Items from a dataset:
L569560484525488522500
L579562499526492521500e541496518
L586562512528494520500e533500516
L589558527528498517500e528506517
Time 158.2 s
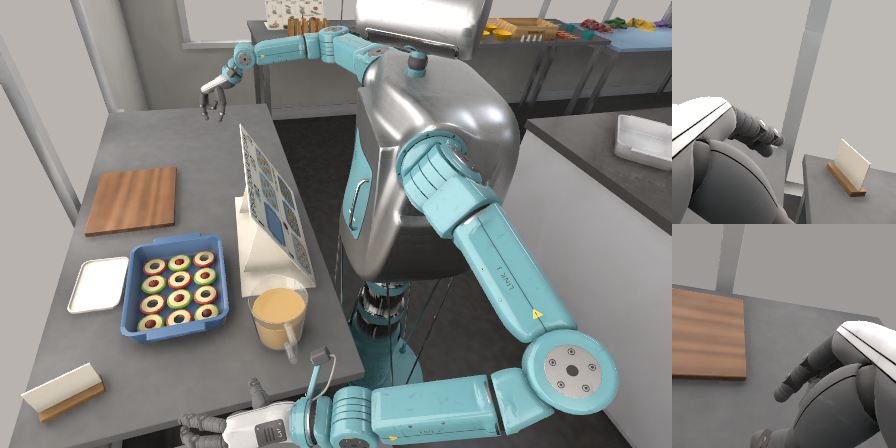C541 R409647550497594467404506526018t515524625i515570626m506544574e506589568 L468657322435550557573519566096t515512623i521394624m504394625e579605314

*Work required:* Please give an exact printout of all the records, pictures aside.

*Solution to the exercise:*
L569560484525488522500
L579562499526492521500e541496518
L586562512528494520500e533500516
L589558527528498517500e528506517
Time 158.2 s
C541 R409647550497594467404506526018t515524625i515570626m506544574e506589568 L468657322435550557573519566096t515512623i521394624m504394625e579605314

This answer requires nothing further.